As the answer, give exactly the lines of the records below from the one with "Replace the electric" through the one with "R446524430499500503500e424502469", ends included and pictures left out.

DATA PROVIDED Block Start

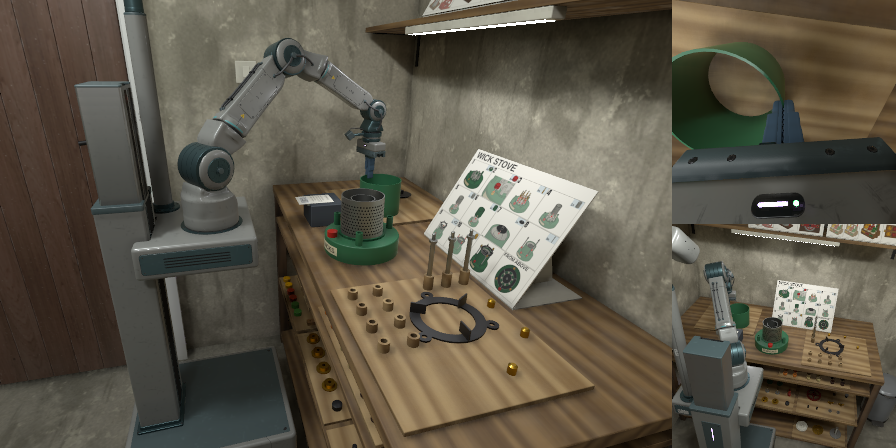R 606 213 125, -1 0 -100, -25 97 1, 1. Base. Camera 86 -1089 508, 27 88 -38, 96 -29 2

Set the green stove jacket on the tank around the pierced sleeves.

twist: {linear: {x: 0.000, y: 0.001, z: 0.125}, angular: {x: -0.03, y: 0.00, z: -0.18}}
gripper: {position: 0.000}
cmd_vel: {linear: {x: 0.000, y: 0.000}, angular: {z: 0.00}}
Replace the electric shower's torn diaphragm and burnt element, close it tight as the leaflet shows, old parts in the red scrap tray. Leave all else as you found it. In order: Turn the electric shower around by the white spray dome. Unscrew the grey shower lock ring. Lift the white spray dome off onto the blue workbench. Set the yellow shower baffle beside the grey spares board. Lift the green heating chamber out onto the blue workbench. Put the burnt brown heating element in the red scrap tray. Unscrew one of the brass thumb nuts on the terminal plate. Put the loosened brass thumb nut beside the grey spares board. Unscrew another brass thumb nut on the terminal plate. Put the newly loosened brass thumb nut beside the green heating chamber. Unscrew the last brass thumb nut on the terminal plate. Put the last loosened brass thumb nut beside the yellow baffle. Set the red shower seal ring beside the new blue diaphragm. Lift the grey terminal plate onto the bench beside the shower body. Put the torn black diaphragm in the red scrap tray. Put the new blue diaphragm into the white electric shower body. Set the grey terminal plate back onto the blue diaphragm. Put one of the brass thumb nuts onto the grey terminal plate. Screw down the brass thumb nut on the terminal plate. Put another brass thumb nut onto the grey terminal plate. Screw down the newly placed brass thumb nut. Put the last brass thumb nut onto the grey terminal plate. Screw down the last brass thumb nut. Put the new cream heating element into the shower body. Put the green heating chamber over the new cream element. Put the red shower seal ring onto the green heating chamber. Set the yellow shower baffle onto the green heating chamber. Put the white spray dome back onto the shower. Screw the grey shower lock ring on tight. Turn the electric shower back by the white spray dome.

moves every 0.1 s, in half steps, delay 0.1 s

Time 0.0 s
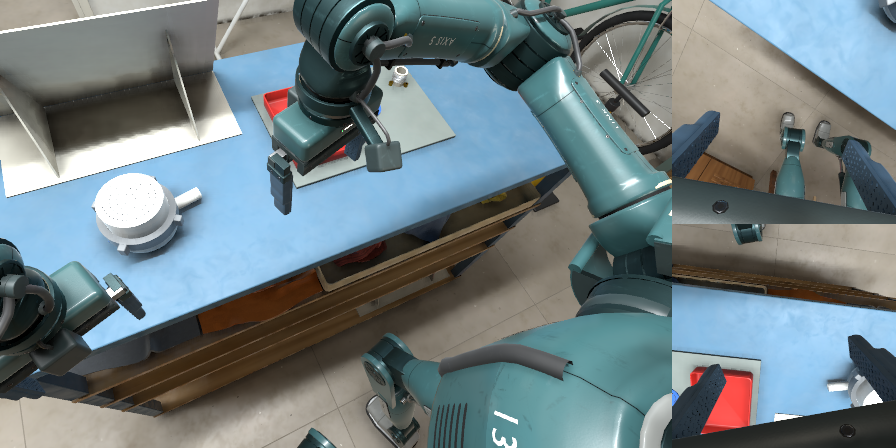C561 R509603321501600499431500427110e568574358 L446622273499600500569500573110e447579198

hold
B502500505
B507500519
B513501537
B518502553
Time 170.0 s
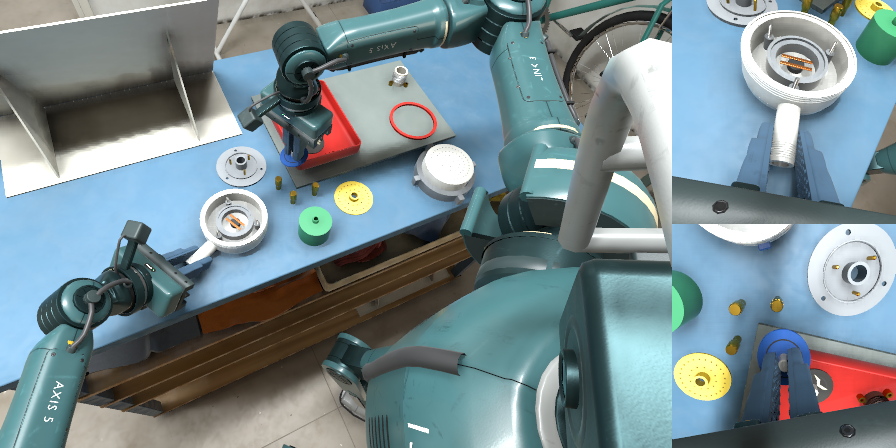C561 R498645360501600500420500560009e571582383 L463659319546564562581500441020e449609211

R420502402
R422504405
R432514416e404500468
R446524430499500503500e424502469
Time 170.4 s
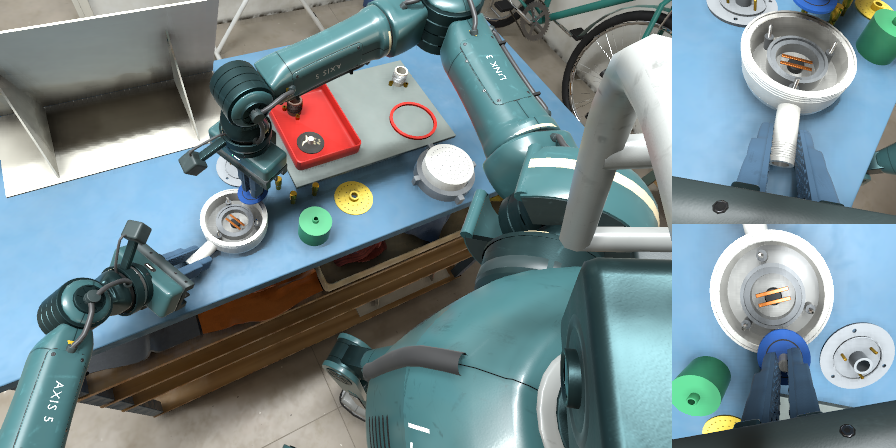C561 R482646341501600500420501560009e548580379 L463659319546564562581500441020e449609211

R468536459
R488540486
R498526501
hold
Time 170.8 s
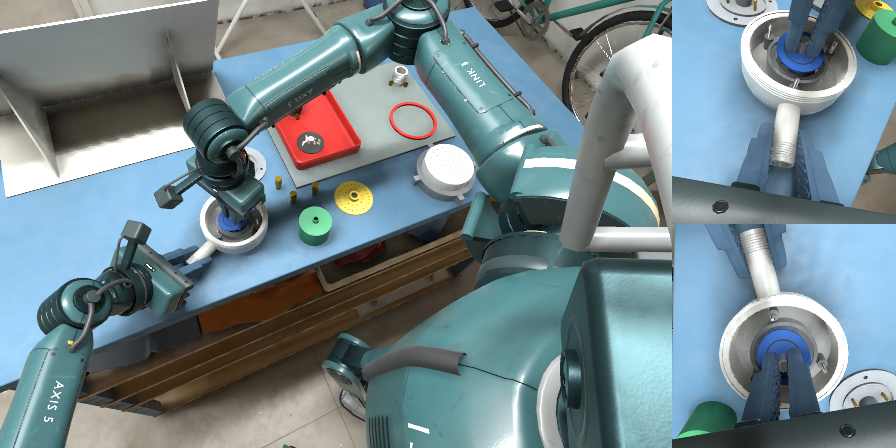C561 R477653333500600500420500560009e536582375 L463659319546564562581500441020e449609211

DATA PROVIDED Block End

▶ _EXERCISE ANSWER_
Replace the electric shower's torn diaphragm and burnt element, close it tight as the leaflet shows, old parts in the red scrap tray. Leave all else as you found it. In order: Turn the electric shower around by the white spray dome. Unscrew the grey shower lock ring. Lift the white spray dome off onto the blue workbench. Set the yellow shower baffle beside the grey spares board. Lift the green heating chamber out onto the blue workbench. Put the burnt brown heating element in the red scrap tray. Unscrew one of the brass thumb nuts on the terminal plate. Put the loosened brass thumb nut beside the grey spares board. Unscrew another brass thumb nut on the terminal plate. Put the newly loosened brass thumb nut beside the green heating chamber. Unscrew the last brass thumb nut on the terminal plate. Put the last loosened brass thumb nut beside the yellow baffle. Set the red shower seal ring beside the new blue diaphragm. Lift the grey terminal plate onto the bench beside the shower body. Put the torn black diaphragm in the red scrap tray. Put the new blue diaphragm into the white electric shower body. Set the grey terminal plate back onto the blue diaphragm. Put one of the brass thumb nuts onto the grey terminal plate. Screw down the brass thumb nut on the terminal plate. Put another brass thumb nut onto the grey terminal plate. Screw down the newly placed brass thumb nut. Put the last brass thumb nut onto the grey terminal plate. Screw down the last brass thumb nut. Put the new cream heating element into the shower body. Put the green heating chamber over the new cream element. Put the red shower seal ring onto the green heating chamber. Set the yellow shower baffle onto the green heating chamber. Put the white spray dome back onto the shower. Screw the grey shower lock ring on tight. Turn the electric shower back by the white spray dome.

moves every 0.1 s, in half steps, delay 0.1 s

Time 0.0 s
C561 R509603321501600499431500427110e568574358 L446622273499600500569500573110e447579198

hold
B502500505
B507500519
B513501537
B518502553
Time 170.0 s
C561 R498645360501600500420500560009e571582383 L463659319546564562581500441020e449609211

R420502402
R422504405
R432514416e404500468
R446524430499500503500e424502469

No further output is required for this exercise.